“Alex, what does your husband do?”…Awkward! 👀
Those of you who know me, know.
Those of you who don’t, when I am at a business networking event and I’m asked “What does your husband do?” it is so awkward. You see I don’t have a husband, I actually have a wife!
Every year when June arrives, my news feed is laden with Pride flags. This year the Pride flags are mixed with stories and comments about Covid-19, lockdown, Black Lives Matter, football starting again, exciting adventures to parks and families meeting in their gardens. Because there is so much going on, I mean what is 2020 playing at please!! I’m taking this opportunity to bring it back to Pride for a moment.
You hear about people’s “coming out” stories all the time, but what some don’t realise that in our community you probably have to “come out” most weeks. I feel I’ve been in and out of the closet since I started networking more than this new shirt I have at home that I’m adamant will fit, but it never does, so back in the wardrobe it goes within seconds.

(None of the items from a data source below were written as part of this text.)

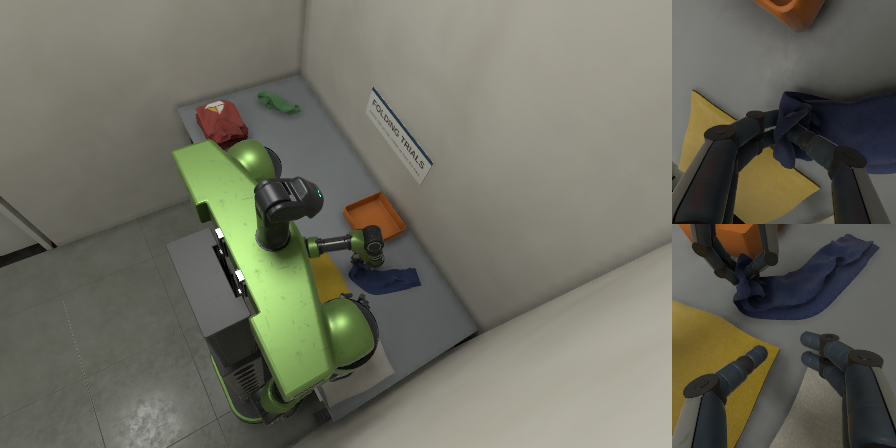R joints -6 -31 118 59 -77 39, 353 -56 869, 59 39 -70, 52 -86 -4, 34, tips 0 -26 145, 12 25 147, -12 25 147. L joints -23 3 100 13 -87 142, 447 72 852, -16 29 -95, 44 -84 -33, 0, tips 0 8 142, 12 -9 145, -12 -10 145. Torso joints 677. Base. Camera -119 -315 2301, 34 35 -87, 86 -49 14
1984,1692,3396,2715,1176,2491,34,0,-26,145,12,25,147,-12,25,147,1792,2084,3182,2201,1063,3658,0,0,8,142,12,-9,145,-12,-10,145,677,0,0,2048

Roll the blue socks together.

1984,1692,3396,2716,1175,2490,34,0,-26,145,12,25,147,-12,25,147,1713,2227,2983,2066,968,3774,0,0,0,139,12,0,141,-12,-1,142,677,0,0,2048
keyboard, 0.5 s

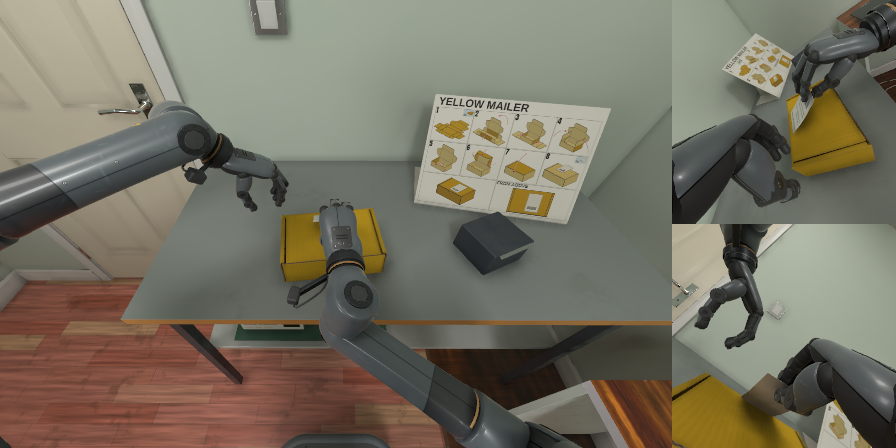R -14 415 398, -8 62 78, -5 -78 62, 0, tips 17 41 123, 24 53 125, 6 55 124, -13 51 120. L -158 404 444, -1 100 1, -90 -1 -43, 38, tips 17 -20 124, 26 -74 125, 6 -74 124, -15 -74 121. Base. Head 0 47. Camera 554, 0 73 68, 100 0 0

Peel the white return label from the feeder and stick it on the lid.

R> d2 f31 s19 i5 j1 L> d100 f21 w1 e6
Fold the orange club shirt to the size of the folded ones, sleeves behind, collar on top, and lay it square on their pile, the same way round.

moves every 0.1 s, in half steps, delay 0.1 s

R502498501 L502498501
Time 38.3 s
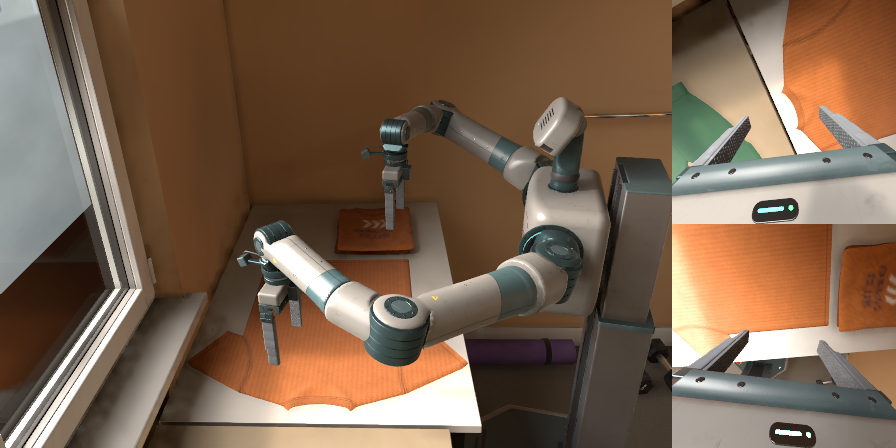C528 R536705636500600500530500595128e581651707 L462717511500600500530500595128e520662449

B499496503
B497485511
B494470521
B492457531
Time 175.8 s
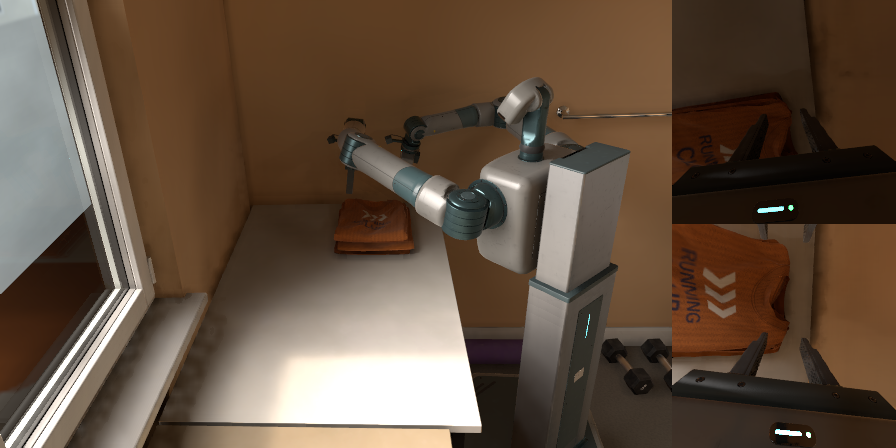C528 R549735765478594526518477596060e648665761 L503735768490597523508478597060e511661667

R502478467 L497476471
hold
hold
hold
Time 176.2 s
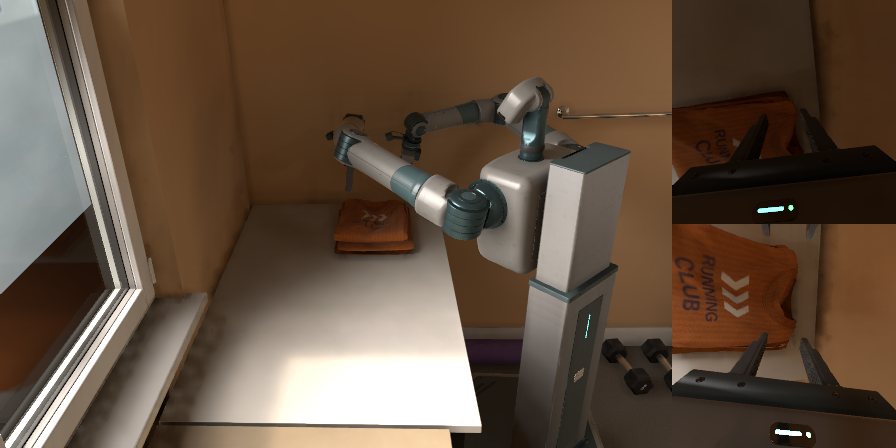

The nerves about how someone will react still give me pangs of anxiety, and I will be honest, I’ve given up “coming out”. It’s sometimes easier to leave those who don’t really know me thinking that my wife Jo is my husband Joe!
It’d be half the battle if you could guarantee the conversation thereafter would be normal, especially in business. Often it’s not and awkward private questions follow. Once when I “outed” myself the other person turned away sheepishly which was really awkward, kind of wish I had that small shirt on to avoid them trying to converse with me in the first place that day. Those instances are so few and far between these days, we have come so far.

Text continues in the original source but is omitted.